If we can determine the number of divisors of x, then if we subtract 1 from this number, the result will be the number of divisors of x that are less than x.

Statement One Only:

x^2 is divisible by exactly 4 positive integers less than x^2.

This means x^2 has 5 divisors (including x^2 itself). In order to have 5 divisors, x^2 = p^4 for some prime number p. Therefore, x = p^2 and hence x has 2 + 1 = 3 divisors (including x itself). So there are 2 divisors of x that are less than x.

Statement one alone is sufficient.

Statement Two Only:

2x is divisible by exactly 3 positive integers less than 2x.

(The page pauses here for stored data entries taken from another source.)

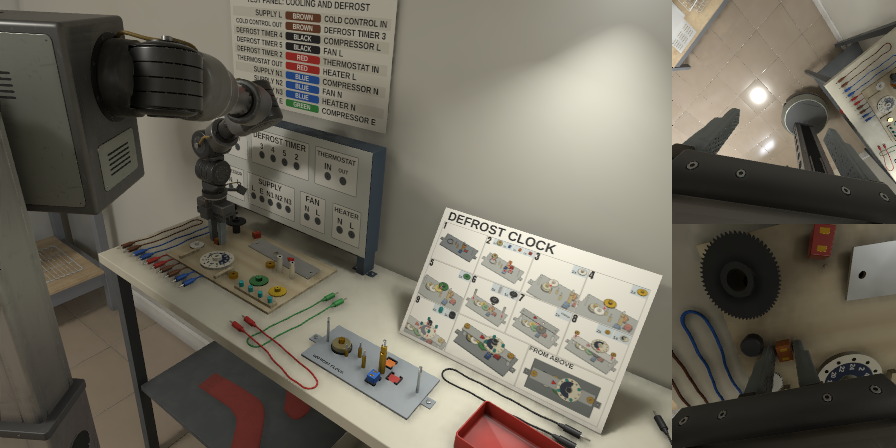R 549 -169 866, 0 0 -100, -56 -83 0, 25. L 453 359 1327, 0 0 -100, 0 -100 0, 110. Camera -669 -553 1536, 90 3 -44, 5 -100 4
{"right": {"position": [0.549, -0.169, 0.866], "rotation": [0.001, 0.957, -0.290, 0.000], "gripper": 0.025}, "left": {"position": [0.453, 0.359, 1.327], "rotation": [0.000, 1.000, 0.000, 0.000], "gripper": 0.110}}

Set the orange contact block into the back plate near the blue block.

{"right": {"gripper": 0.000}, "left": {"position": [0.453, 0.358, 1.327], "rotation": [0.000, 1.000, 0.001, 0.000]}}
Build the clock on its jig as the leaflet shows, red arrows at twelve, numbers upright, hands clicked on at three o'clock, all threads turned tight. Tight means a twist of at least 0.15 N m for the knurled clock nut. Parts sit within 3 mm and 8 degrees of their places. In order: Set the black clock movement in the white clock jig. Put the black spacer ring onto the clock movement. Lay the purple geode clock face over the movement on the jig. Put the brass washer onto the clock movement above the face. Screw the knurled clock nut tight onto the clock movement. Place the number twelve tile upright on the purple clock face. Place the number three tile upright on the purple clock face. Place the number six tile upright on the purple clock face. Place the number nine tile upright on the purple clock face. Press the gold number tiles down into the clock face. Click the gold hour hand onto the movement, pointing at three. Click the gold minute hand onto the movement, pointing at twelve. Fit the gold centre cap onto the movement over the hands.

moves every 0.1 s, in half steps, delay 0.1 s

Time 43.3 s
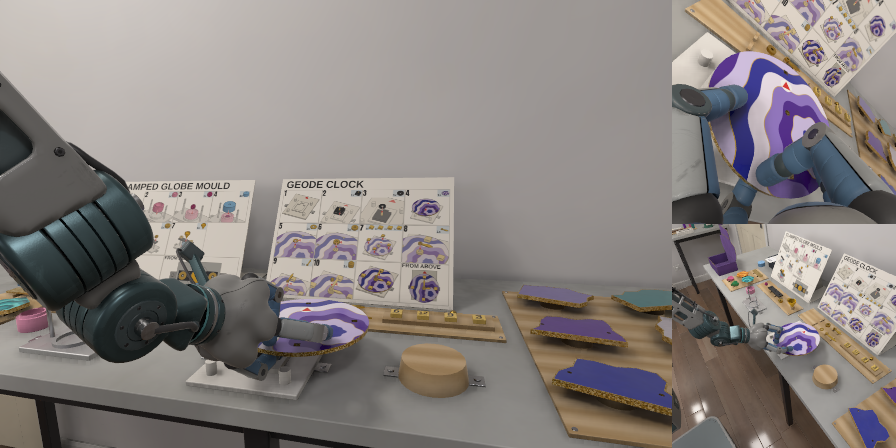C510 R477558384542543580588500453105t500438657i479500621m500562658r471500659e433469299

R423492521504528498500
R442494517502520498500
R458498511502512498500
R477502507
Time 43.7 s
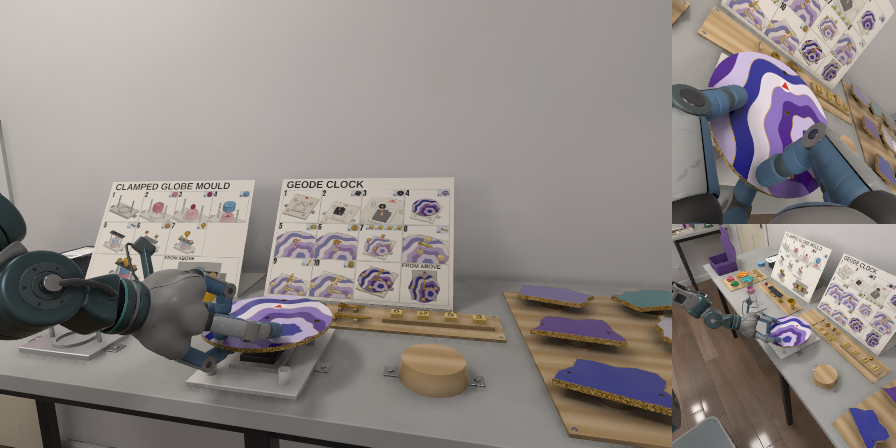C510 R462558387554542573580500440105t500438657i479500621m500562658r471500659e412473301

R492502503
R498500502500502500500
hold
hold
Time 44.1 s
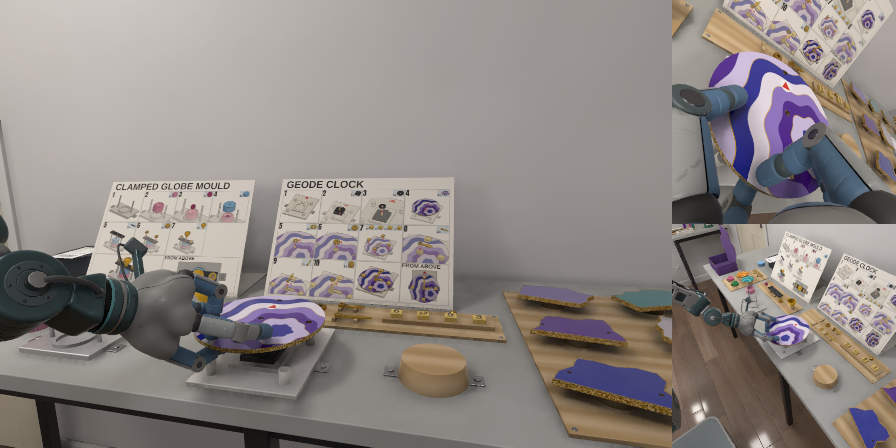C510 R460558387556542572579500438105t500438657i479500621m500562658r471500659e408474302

This means 2x has 4 divisors (including 2x itself). In order to have 4 divisors, 2x = p^3 for some prime number p or 2x = q * r for some distinct prime numbers q and r. In the former case, x = (p^3)/2. However, since x is a positive integer and p is a prime, p must be 2. Therefore, x = 2^3/2 = 4, and hence x has 3 divisors (namely, 1, 2 and 4). So there are 2 divisors of x that are less than x. In the latter case, x = (q * r)/2. Again, since x is a positive integer, either q or r is 2. If q = 2, then x = r and if r = 2, then x = q. Either way, x is a prime and has 2 divisors. So there is only 1 divisor of x that is less than x.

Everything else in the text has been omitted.